MasterBook Companion
- 1st edition, West End Games
- Publishers: West End Games
- Publication: 1996
- Genres: Generic role-playing

= Masterbook Companion =

1996 role-playing game supplement

MasterBook Companion is a 1996 role-playing game supplement published by West End Games (WEG) for the role-playing system MasterBook.

==Contents==
MasterBook Companion is a supplement that streamlines MasterBook gameplay by bringing together material published in previous sourcebooks. It also introduces new content. The book begins with character creation enhancements followed by new skills and equipment. A chapter on magic features ready-made spells and guidance for crafting custom ones, and vehicle combat rules (originally from The World of Tank Girl) are also featured.

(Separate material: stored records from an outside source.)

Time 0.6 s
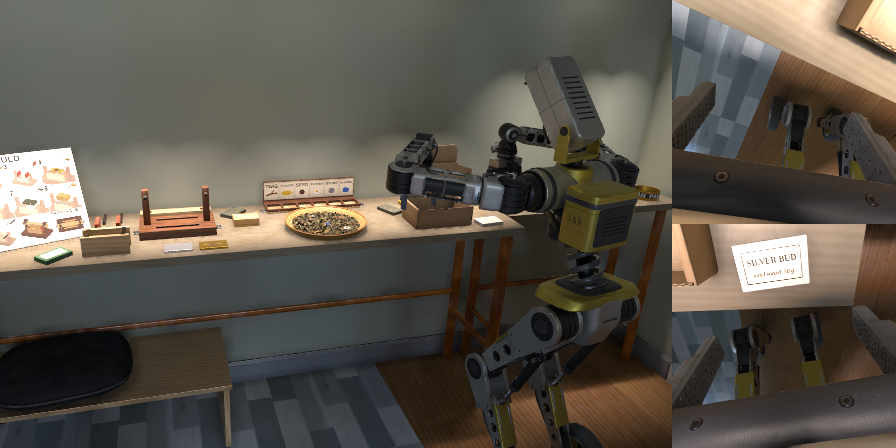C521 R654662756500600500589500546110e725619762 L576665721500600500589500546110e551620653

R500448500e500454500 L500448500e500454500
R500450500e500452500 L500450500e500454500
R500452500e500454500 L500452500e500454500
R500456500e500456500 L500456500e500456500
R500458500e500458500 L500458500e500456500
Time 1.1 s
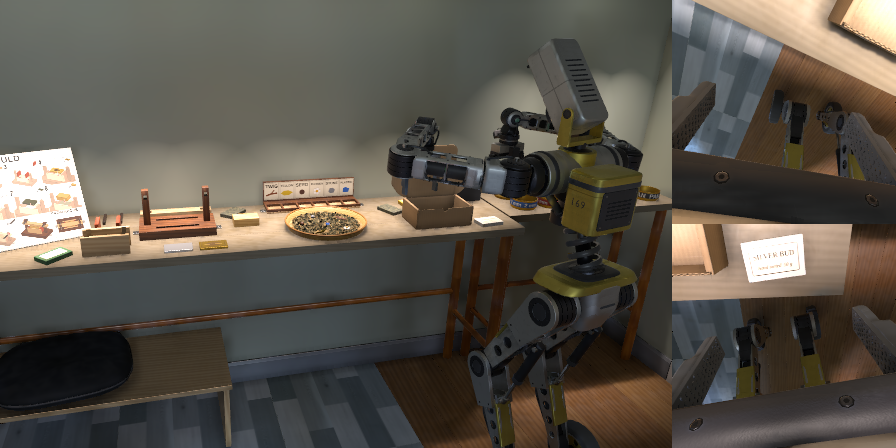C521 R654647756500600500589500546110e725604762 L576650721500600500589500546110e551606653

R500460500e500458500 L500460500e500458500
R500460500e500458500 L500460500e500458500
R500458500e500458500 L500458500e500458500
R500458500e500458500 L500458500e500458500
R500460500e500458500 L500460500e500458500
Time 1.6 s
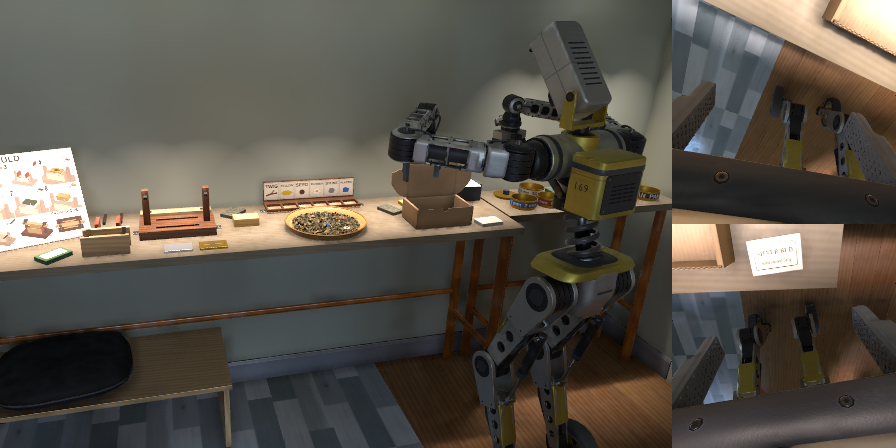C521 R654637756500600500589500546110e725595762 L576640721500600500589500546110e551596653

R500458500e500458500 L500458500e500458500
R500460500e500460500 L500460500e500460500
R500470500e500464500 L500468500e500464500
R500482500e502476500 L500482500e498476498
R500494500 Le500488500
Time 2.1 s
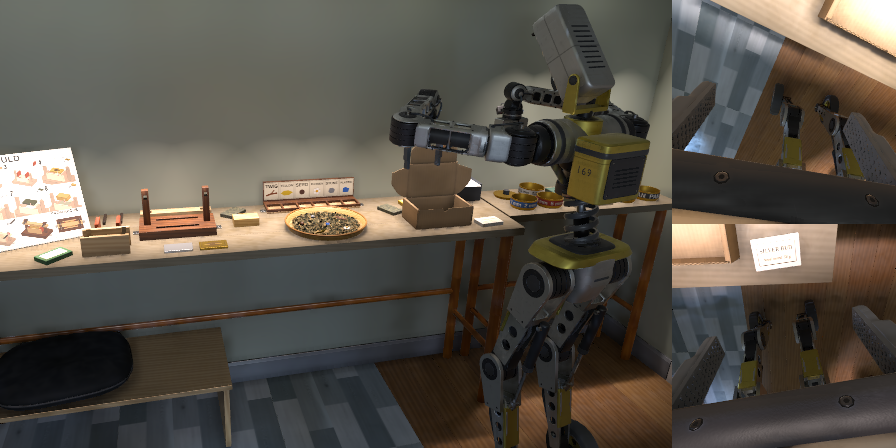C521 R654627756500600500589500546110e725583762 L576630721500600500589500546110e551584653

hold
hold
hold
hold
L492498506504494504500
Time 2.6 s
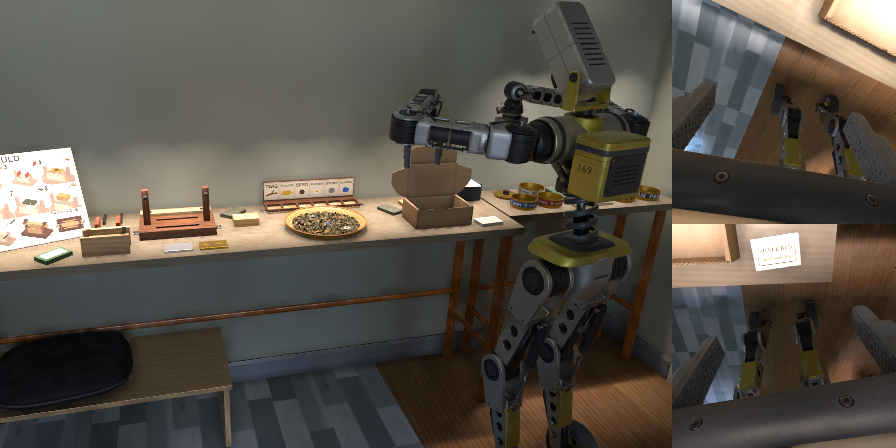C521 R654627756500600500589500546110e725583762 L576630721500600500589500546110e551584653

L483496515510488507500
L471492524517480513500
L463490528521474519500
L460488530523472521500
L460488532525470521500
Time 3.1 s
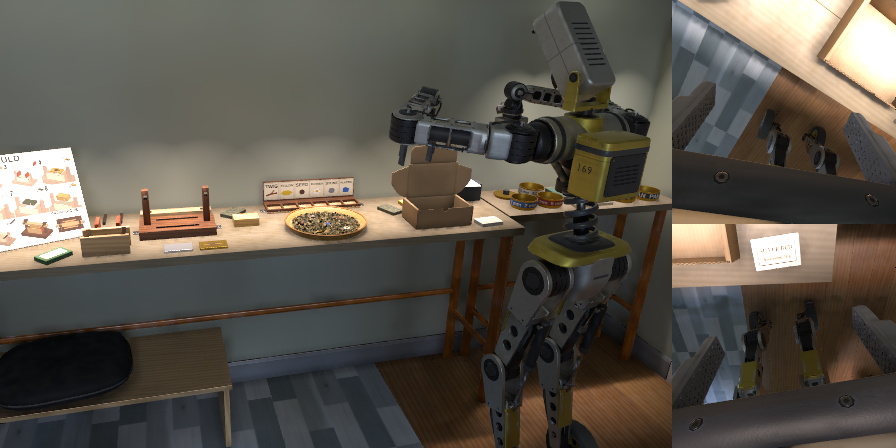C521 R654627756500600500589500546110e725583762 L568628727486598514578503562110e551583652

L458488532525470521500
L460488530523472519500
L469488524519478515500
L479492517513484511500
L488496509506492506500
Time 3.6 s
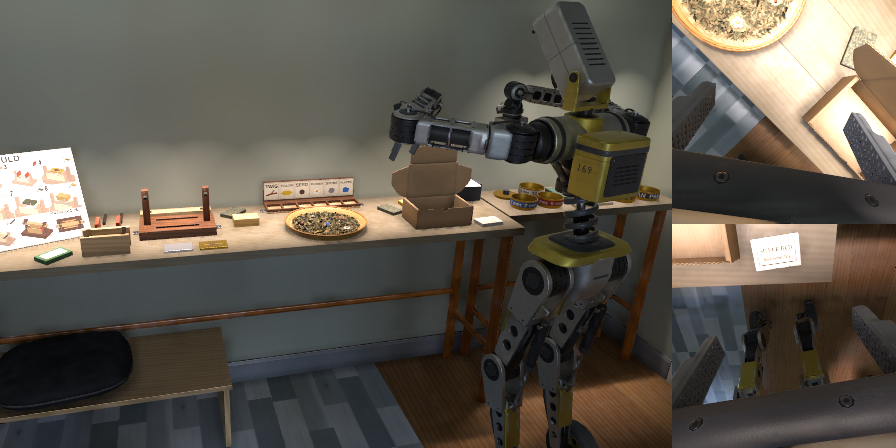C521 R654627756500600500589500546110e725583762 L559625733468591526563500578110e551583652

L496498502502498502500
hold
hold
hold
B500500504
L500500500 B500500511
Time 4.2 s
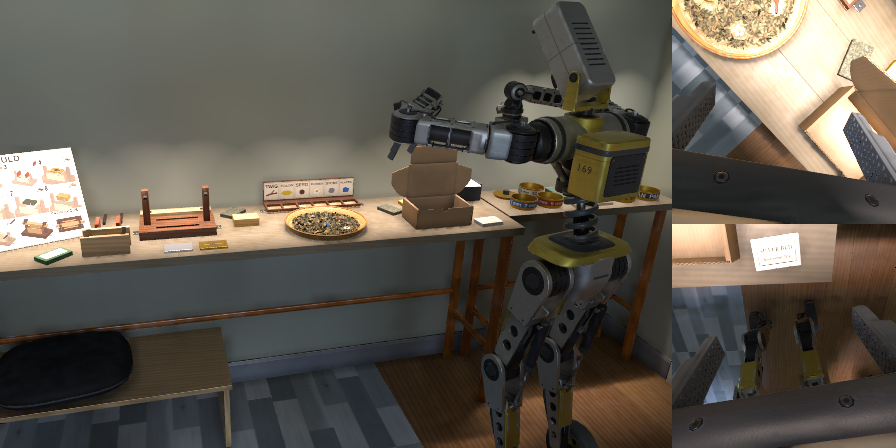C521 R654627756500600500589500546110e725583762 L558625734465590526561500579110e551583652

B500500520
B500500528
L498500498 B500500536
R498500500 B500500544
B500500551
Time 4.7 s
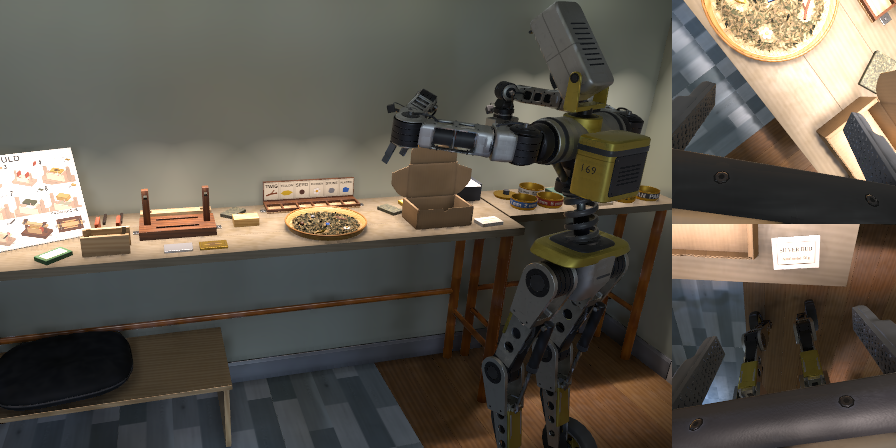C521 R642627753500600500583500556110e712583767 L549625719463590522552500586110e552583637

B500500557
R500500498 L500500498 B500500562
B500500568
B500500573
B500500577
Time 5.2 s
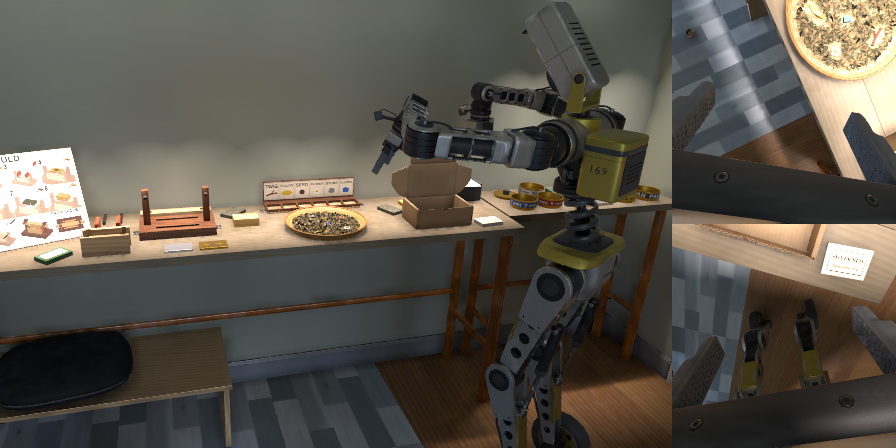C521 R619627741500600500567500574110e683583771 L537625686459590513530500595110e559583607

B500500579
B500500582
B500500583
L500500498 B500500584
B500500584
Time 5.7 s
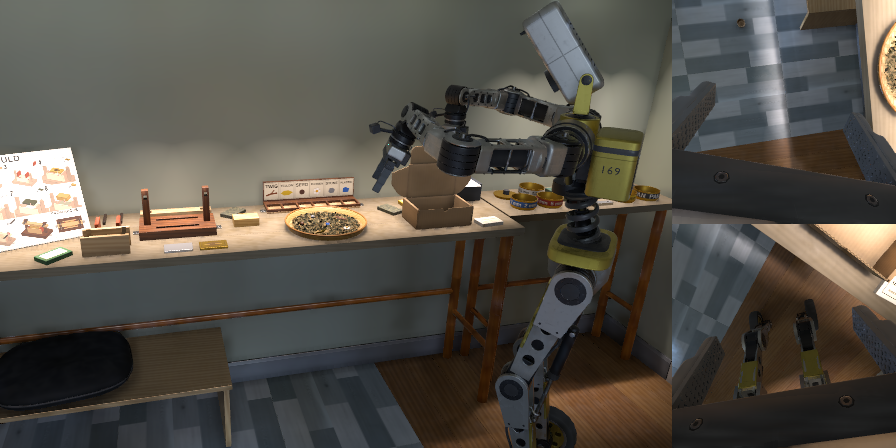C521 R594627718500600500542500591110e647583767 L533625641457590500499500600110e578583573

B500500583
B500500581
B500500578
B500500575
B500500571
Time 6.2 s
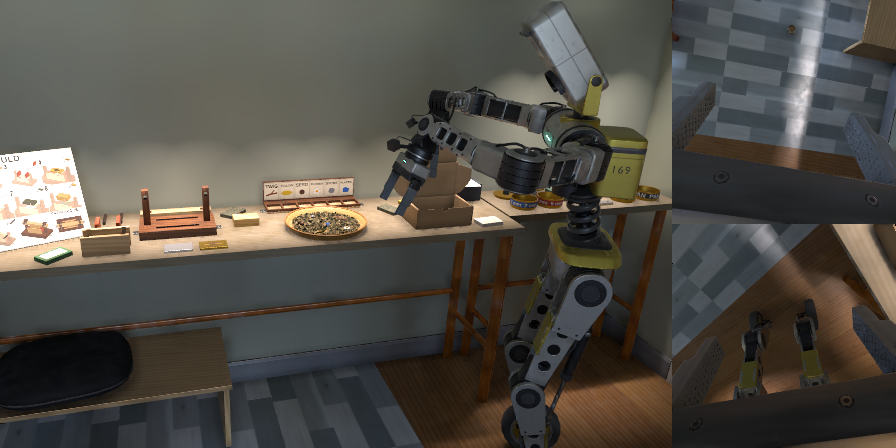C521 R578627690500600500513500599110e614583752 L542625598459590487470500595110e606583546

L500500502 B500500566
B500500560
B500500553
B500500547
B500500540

The book also acts as an interface between WEG's two game systems, MasterBook and d6 System, allowing conversion from one to the other and back again.

==Publication history==
In 1994, WEG published a generic role-playing game system titled MasterBook that was an update to their Torg role-playing system. In 1996, WEG published the MasterBook Companion supplement.

When WEG went out of business, the rights to MasterBook were acquired by Precis Intermedia, who subsequently republished several titles, including MasterBook Companion.

==Reception==
In Issue 14 of the British role-playing magazine Arcane, Andy Butcher commented, "You can't really fault the MasterBook Companion. It achieves what it sets out to do, providing MasterBook referees with a range of new material and previously published rules in a convenient form." Butcher concluded by giving the book a rating of 7 out of 10 overall, and stated that "It's certainly not a particularly exciting release, but it is a worthwhile one."